読んだ本
『チームトポロジー 価値あるソフトウェアをすばやく届ける適応型組織設計』
著:マシュー・スケルトン、マニュエル・パイス
訳:原田騎郎、永瀬美穂、吉羽龍太郎
実現したいこと
ソフトウェアシステムの素早く安定したデリバリー。
デリバリーを妨げる要因
コード、ドメイン、コミュニケーションなどの様々な複雑さから認知負荷が増加し、それが組織の認知容量を超えてしまうことによりパフォーマンスの低下を招いている。
しかし実際には(特に組織設計で)認知負荷について議論されることはほとんどない。
認知負荷とは、ワーキングメモリ(情報を一時的に保ちながら操作するための能力)に対する負荷。
チームトポロジーのアプローチ
複雑性をコントロールするために重要になる2つの設計、「ソフトウェアの設計」と「組織の設計」。
このうち「組織の設計」に取り組むことで認知負荷の解決を目指すのがチームトポロジーのアプローチ。
コンウェイの法則
"システムを設計する組織は、そのコミュニケーション構造をそっくりまねた構造の設計を生み出してしまう"
メルヴィン・コンウェイ 『How Do Committees Invent?』
特に設計やデリバリーの問題を扱うシーンで見かけることが多いが、チームトポロジーでもこの法則を重要視しており、ソフトウェア設計を組織から独立したものと考えるのは根本的な間違いだと結論付けている。
チームファースト
チームトポロジーでは近年のソフトウェア開発において、ソフトウェアを開発して進化させていくには個人では継続不可能として、「チーム」に注目している。
チームの認知不可を軽減させ、チームやチーム連携のパフォーマンスを最大化させることを目指している。
4つのチームタイプと3つのインタラクションモード
チームの役割やコミュニケーションの曖昧さを減らすため、組織設計のテンプレートをたった4つのチームタイプと3つのインタラクションモードに限定している。
4つのチームタイプ
- ストリームアラインドチーム
- プラットフォームチーム
- イネイブリングチーム
- コンプリケイテッド・サブシステムチーム
価値のある単一の仕事のストリームを扱うストリームアラインドチームと、それを支援する3つのチーム。
3つのインタラクションモード
- コラボレーション
- X-as-a-Service
- ファシリテーション
4つのチームは、その都度適切なモードでインタラクションする。
組織設計を進化させる
ソフトウェアと同じく、組織設計も最初から正しいものができるわけではないし、状況は常に変化する。組織的センシングに投資することでそのきっかけを捉え、適切に修正していくことで、デリバリーを継続していくことが可能になる。
感想
仕事の規模が個人を超えて組織的になり始めた頃から、認知負荷が増大しているのを感じている。組織が拡大するについれて組織構造や労働環境の向上に着手することが多いが、それはあくまで一般的な組織についてのそれであり、ソフトウェア開発を扱う組織としてはそのプラス要素を覆して余りある。

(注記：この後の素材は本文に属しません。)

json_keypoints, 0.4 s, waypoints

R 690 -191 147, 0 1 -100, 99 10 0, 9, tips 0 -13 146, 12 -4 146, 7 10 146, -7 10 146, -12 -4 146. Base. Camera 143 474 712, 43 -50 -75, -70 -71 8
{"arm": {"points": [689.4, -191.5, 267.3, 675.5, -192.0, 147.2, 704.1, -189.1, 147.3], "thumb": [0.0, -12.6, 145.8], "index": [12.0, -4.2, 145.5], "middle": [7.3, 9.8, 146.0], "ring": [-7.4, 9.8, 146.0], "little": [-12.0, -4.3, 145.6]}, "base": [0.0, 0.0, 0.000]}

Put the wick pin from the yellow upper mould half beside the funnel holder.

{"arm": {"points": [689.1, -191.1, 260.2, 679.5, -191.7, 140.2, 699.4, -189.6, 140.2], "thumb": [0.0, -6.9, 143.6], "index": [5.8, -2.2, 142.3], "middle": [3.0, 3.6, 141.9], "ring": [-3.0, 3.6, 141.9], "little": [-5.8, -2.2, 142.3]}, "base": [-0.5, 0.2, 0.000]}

コンウェイの法則については、個人的な経験からも、組織構造からくる意思決定は多いと感じるし、システムの境界付近は一際複雑になっていることが多い。
デリバリー速度増加の需要とそのために組織へのアプローチが必要な点は、GoogleのDORAチームのレポートなどからも見て取れる。
"当社の調査では、サービスやチーム間の細かな依存関係を解消することで、ITパフォーマンスを向上させることができることが分かっています。"
『Accelerate State of DevOps 2021』(DeepL翻訳)
このような複雑さの増加とスピードの要求が高まるなかで、チームトポロジーのようなアプローチを持って、ソフトウェア開発に適合する組織を設計していく必要を感じている。
(おまけ)最近読んだ書籍からコンウェイの法則に言及しているもの
"さらにコンウェイは、組織図が最初のシステムデザインをまず反映するが、そのデザインはほとんど正しくないに決まっている、とまで言っている。システムデザインが自由に変更できるものだと言うなら、組織も変更に対応できなくてはならない。"
フレデリック・P・ブルックス 『人月の神話』
"システム開発者は、コミュニケーションコストの坂道と同じようにシステムの構造を作っていくという行為が最も効率的な設計であると思ってしまいます。これが、「コンウェイの法則」という経験則が生まれる背景です。"
広木大地 『エンジニアリング組織論への招待~不確実性に向き合う思考と組織のリファクタリング』
「コンウェイの法則」はソフトウェア開発の原理・原則なのだろう。